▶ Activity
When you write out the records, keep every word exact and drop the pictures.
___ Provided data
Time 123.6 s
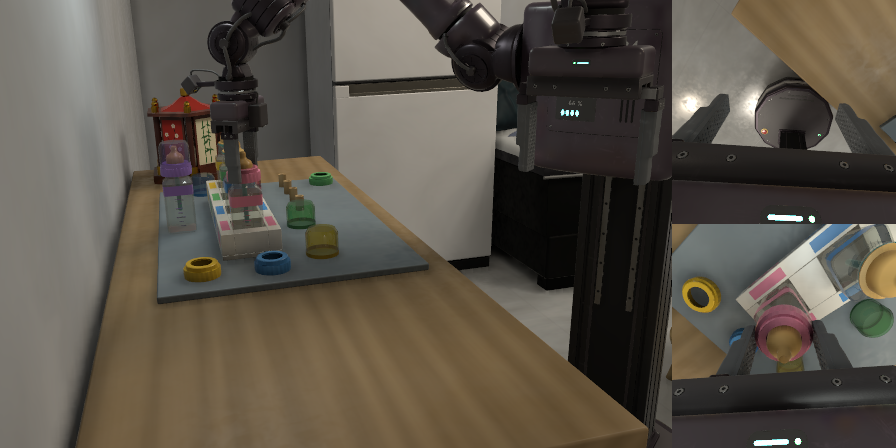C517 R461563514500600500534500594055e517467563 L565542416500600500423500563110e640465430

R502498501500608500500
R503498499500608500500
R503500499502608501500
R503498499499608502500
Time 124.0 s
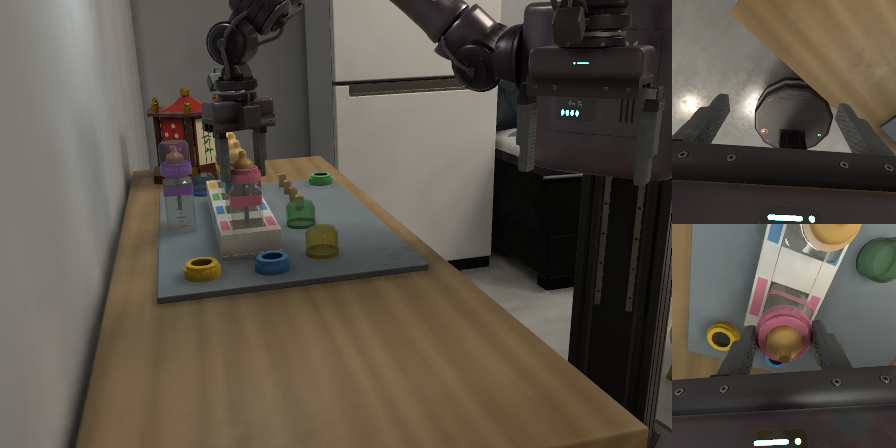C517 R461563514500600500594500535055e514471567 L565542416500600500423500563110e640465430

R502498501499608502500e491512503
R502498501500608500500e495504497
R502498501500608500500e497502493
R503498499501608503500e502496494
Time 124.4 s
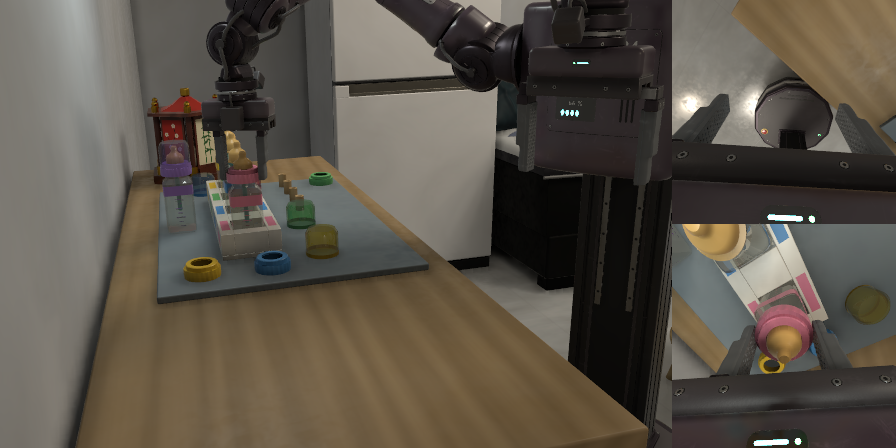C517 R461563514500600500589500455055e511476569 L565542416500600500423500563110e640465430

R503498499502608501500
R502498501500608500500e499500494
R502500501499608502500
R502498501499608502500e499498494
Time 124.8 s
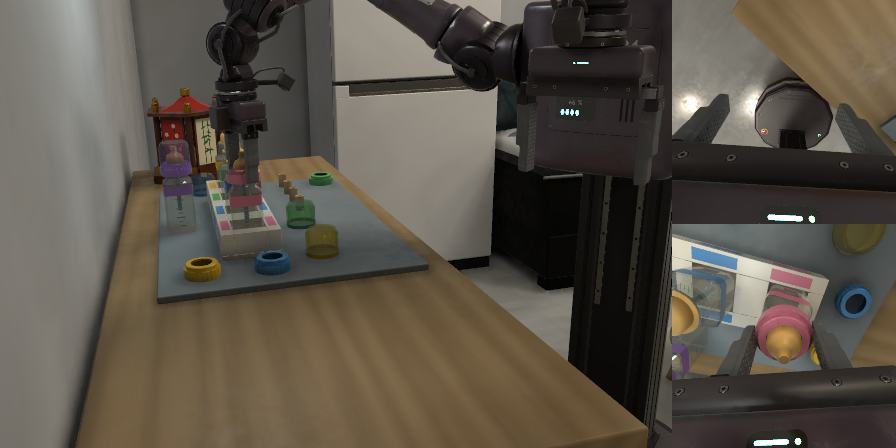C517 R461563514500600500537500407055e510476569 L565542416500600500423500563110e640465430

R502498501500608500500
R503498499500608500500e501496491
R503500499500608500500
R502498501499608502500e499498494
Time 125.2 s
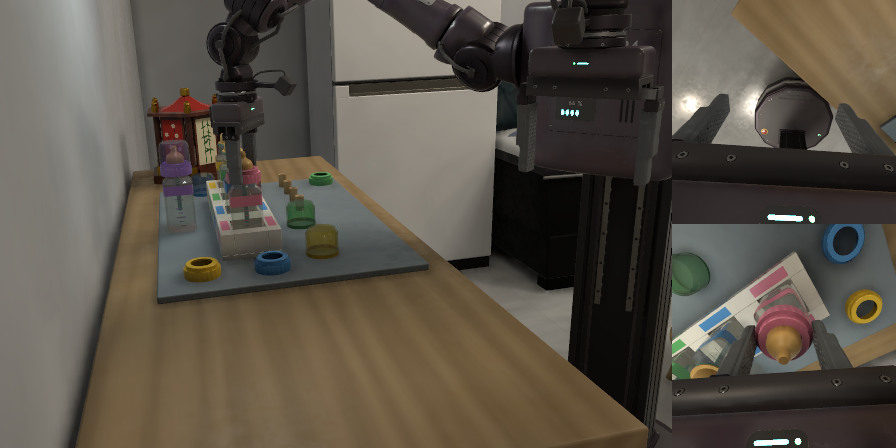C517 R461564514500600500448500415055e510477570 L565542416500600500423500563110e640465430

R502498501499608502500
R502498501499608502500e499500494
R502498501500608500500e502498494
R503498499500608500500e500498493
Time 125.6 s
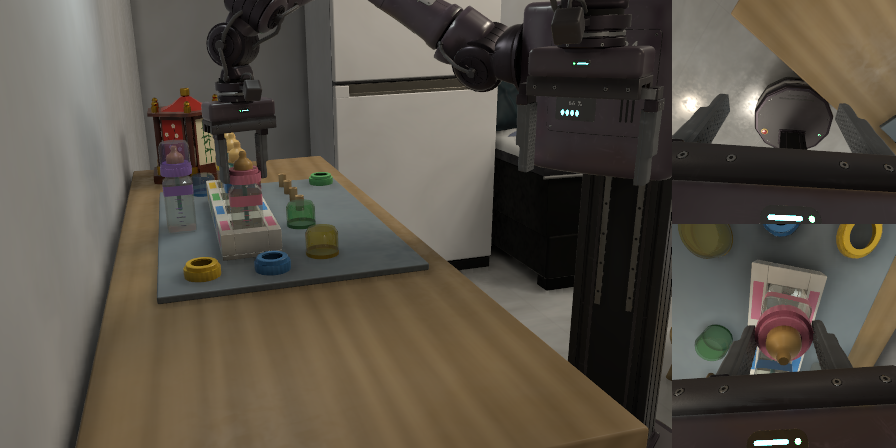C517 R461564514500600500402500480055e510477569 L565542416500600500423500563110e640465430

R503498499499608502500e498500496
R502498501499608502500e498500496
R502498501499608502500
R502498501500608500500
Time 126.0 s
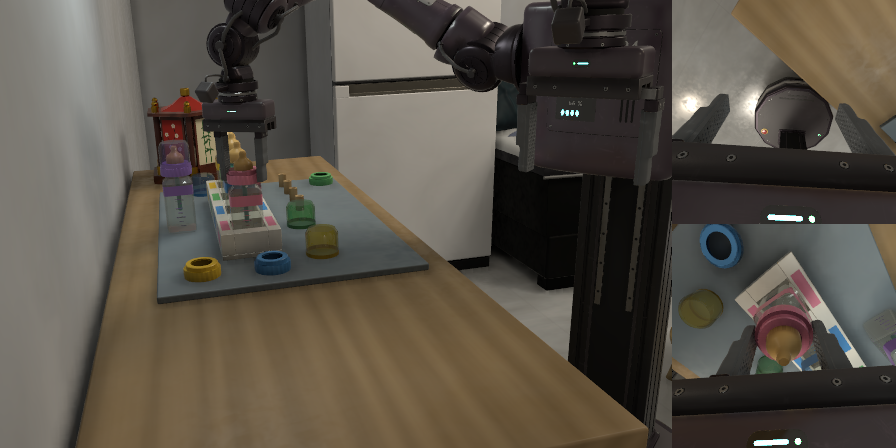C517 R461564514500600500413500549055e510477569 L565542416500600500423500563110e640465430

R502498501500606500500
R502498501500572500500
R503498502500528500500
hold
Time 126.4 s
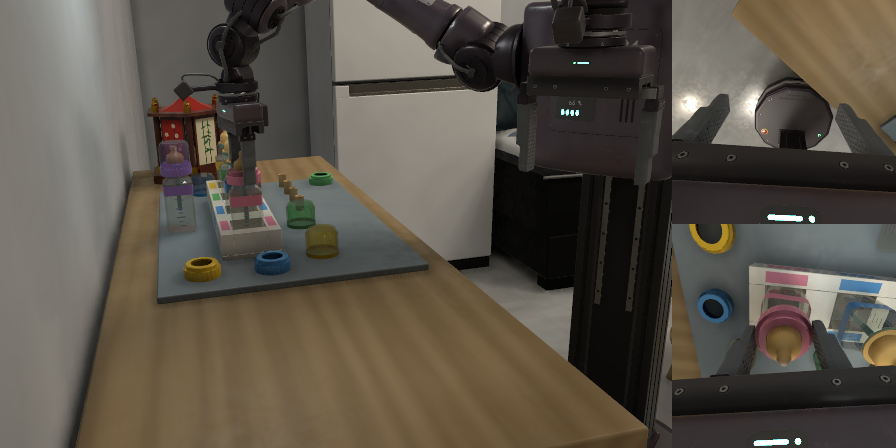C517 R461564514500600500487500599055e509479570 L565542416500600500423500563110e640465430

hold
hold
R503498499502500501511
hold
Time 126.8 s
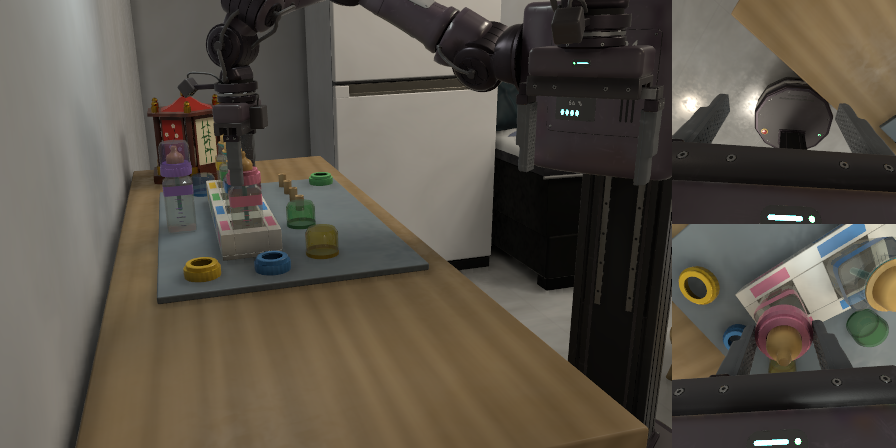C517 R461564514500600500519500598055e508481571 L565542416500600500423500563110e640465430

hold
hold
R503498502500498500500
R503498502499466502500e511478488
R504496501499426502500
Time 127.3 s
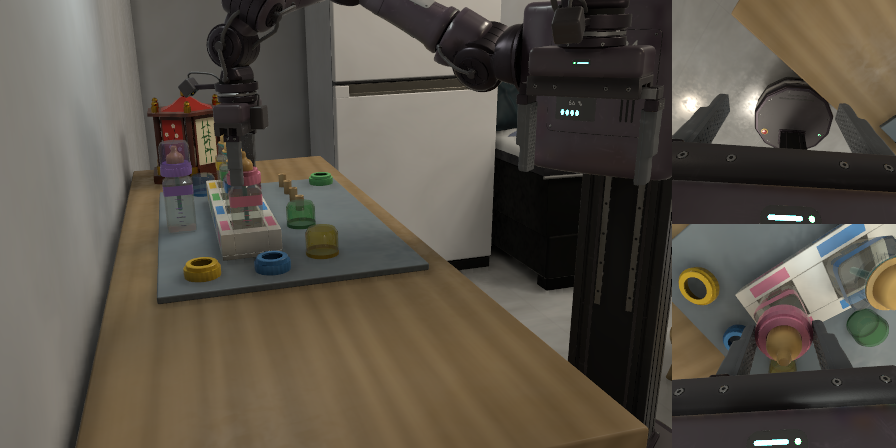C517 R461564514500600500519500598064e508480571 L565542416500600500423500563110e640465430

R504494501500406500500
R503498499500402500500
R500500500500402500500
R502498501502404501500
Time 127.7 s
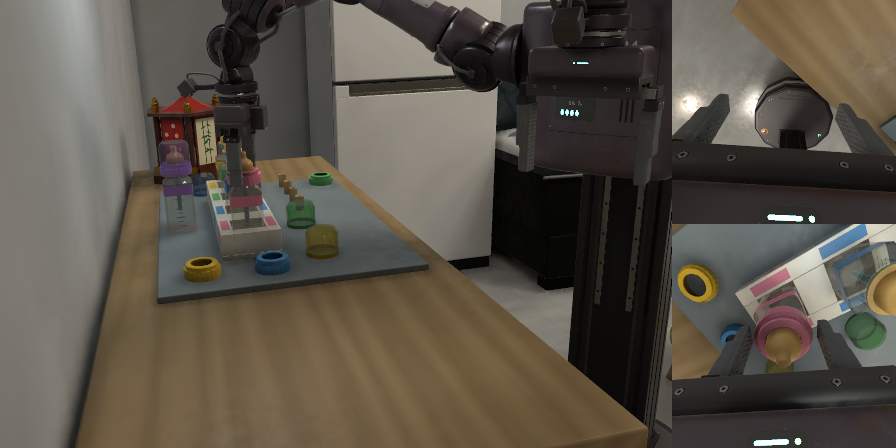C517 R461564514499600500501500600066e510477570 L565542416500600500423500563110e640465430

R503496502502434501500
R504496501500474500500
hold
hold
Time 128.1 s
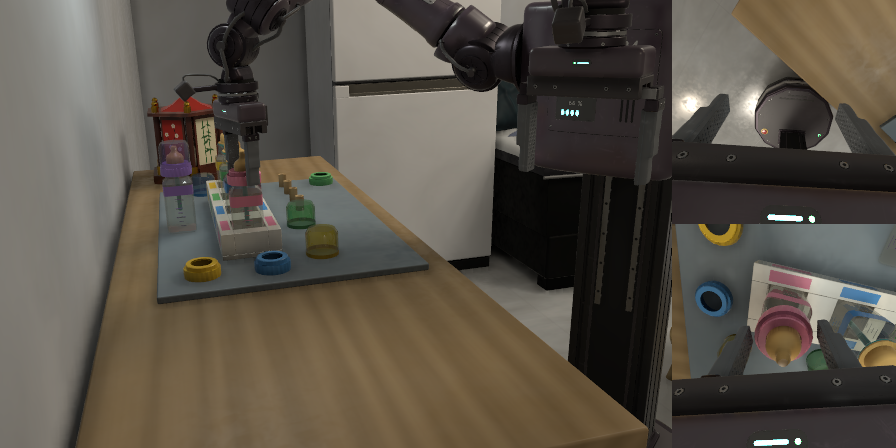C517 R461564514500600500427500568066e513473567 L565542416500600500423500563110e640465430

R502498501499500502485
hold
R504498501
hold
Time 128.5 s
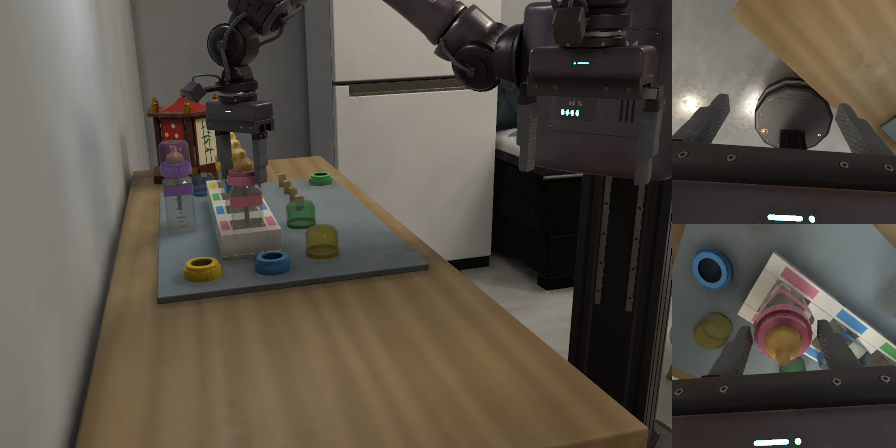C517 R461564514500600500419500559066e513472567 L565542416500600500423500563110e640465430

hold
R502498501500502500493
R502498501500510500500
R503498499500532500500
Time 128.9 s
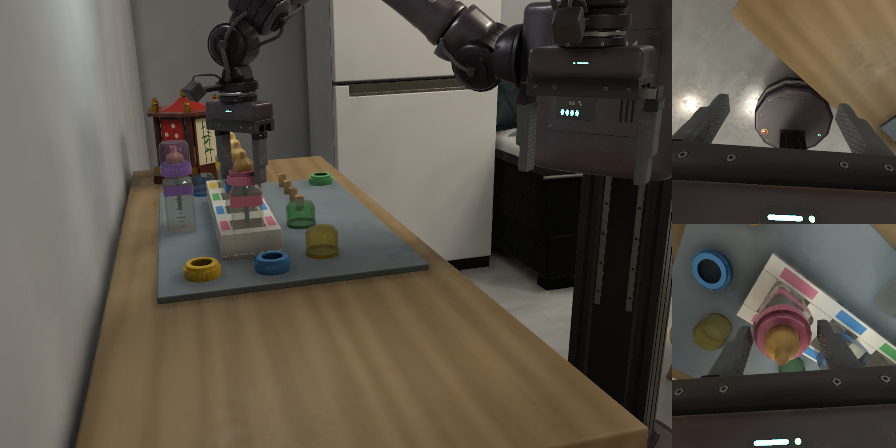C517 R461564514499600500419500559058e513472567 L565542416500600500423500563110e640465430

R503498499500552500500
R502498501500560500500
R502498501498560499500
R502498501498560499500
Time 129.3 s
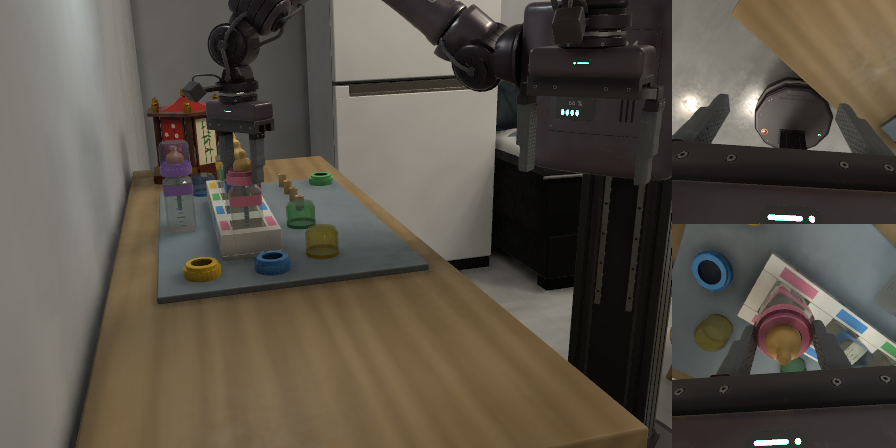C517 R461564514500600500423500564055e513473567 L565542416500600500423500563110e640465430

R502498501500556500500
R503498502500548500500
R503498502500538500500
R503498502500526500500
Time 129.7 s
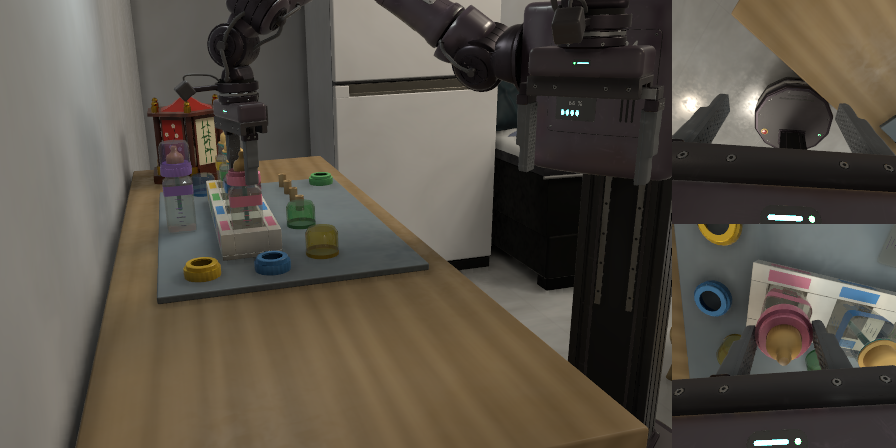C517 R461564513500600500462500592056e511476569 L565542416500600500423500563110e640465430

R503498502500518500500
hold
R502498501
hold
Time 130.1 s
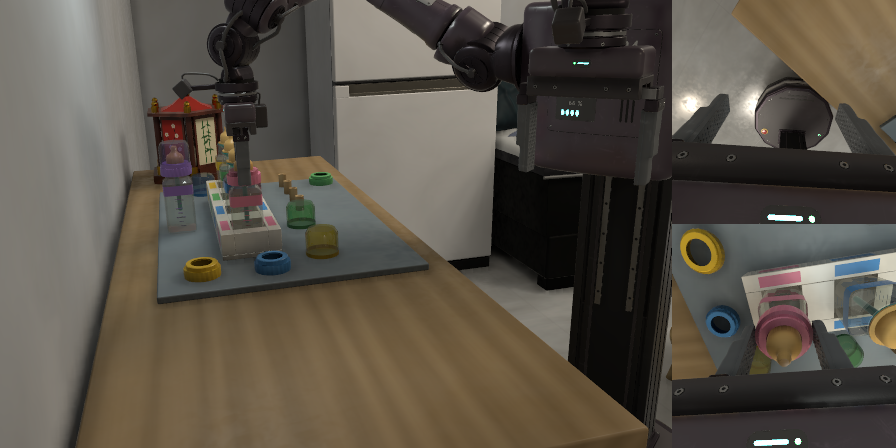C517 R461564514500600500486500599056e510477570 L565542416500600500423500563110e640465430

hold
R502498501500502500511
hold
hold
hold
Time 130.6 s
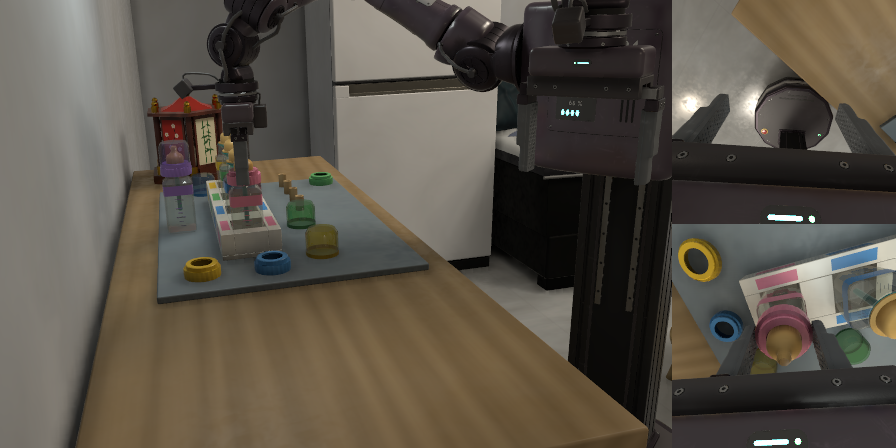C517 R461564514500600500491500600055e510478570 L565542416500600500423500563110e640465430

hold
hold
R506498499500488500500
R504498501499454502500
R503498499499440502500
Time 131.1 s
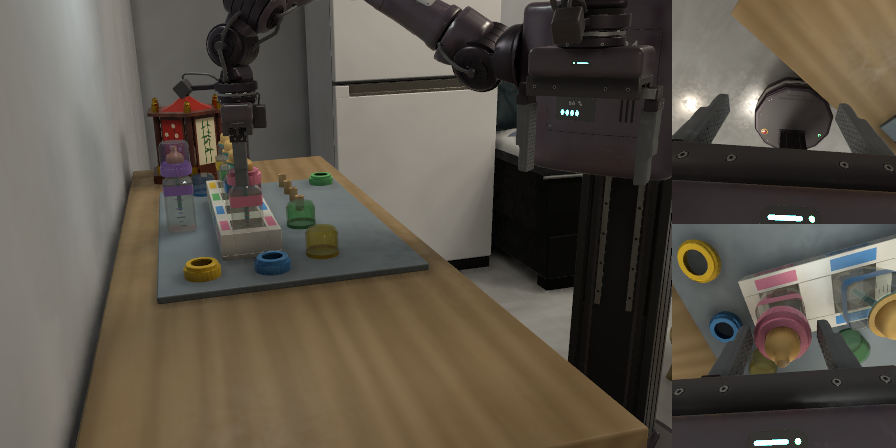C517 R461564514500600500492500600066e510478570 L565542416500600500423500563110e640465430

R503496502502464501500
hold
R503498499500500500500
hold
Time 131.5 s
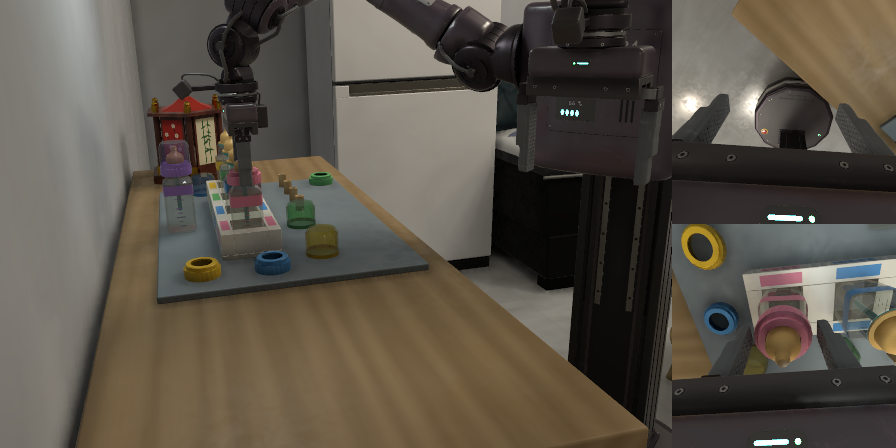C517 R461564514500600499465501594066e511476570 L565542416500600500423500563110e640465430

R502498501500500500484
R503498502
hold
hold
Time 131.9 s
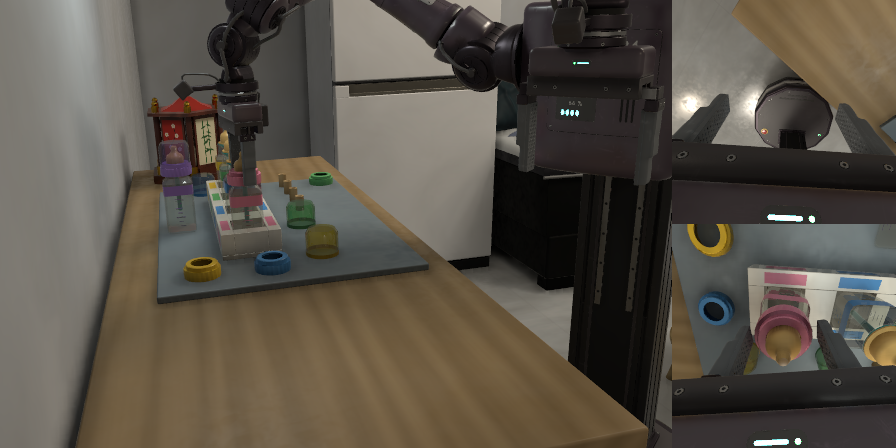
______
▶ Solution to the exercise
Time 123.6 s
C517 R461563514500600500534500594055e517467563 L565542416500600500423500563110e640465430

R502498501500608500500
R503498499500608500500
R503500499502608501500
R503498499499608502500
Time 124.0 s
C517 R461563514500600500594500535055e514471567 L565542416500600500423500563110e640465430

R502498501499608502500e491512503
R502498501500608500500e495504497
R502498501500608500500e497502493
R503498499501608503500e502496494
Time 124.4 s
C517 R461563514500600500589500455055e511476569 L565542416500600500423500563110e640465430

R503498499502608501500
R502498501500608500500e499500494
R502500501499608502500
R502498501499608502500e499498494
Time 124.8 s
C517 R461563514500600500537500407055e510476569 L565542416500600500423500563110e640465430

R502498501500608500500
R503498499500608500500e501496491
R503500499500608500500
R502498501499608502500e499498494
Time 125.2 s
C517 R461564514500600500448500415055e510477570 L565542416500600500423500563110e640465430

R502498501499608502500
R502498501499608502500e499500494
R502498501500608500500e502498494
R503498499500608500500e500498493
Time 125.6 s
C517 R461564514500600500402500480055e510477569 L565542416500600500423500563110e640465430

R503498499499608502500e498500496
R502498501499608502500e498500496
R502498501499608502500
R502498501500608500500
Time 126.0 s
C517 R461564514500600500413500549055e510477569 L565542416500600500423500563110e640465430

R502498501500606500500
R502498501500572500500
R503498502500528500500
hold
Time 126.4 s
C517 R461564514500600500487500599055e509479570 L565542416500600500423500563110e640465430

hold
hold
R503498499502500501511
hold
Time 126.8 s
C517 R461564514500600500519500598055e508481571 L565542416500600500423500563110e640465430

hold
hold
R503498502500498500500
R503498502499466502500e511478488
R504496501499426502500
Time 127.3 s
C517 R461564514500600500519500598064e508480571 L565542416500600500423500563110e640465430

R504494501500406500500
R503498499500402500500
R500500500500402500500
R502498501502404501500
Time 127.7 s
C517 R461564514499600500501500600066e510477570 L565542416500600500423500563110e640465430

R503496502502434501500
R504496501500474500500
hold
hold
Time 128.1 s
C517 R461564514500600500427500568066e513473567 L565542416500600500423500563110e640465430

R502498501499500502485
hold
R504498501
hold
Time 128.5 s
C517 R461564514500600500419500559066e513472567 L565542416500600500423500563110e640465430

hold
R502498501500502500493
R502498501500510500500
R503498499500532500500
Time 128.9 s
C517 R461564514499600500419500559058e513472567 L565542416500600500423500563110e640465430

R503498499500552500500
R502498501500560500500
R502498501498560499500
R502498501498560499500
Time 129.3 s
C517 R461564514500600500423500564055e513473567 L565542416500600500423500563110e640465430

R502498501500556500500
R503498502500548500500
R503498502500538500500
R503498502500526500500
Time 129.7 s
C517 R461564513500600500462500592056e511476569 L565542416500600500423500563110e640465430

R503498502500518500500
hold
R502498501
hold
Time 130.1 s
C517 R461564514500600500486500599056e510477570 L565542416500600500423500563110e640465430

hold
R502498501500502500511
hold
hold
hold
Time 130.6 s
C517 R461564514500600500491500600055e510478570 L565542416500600500423500563110e640465430

hold
hold
R506498499500488500500
R504498501499454502500
R503498499499440502500
Time 131.1 s
C517 R461564514500600500492500600066e510478570 L565542416500600500423500563110e640465430

R503496502502464501500
hold
R503498499500500500500
hold
Time 131.5 s
C517 R461564514500600499465501594066e511476570 L565542416500600500423500563110e640465430

R502498501500500500484
R503498502
hold
hold
Time 131.9 s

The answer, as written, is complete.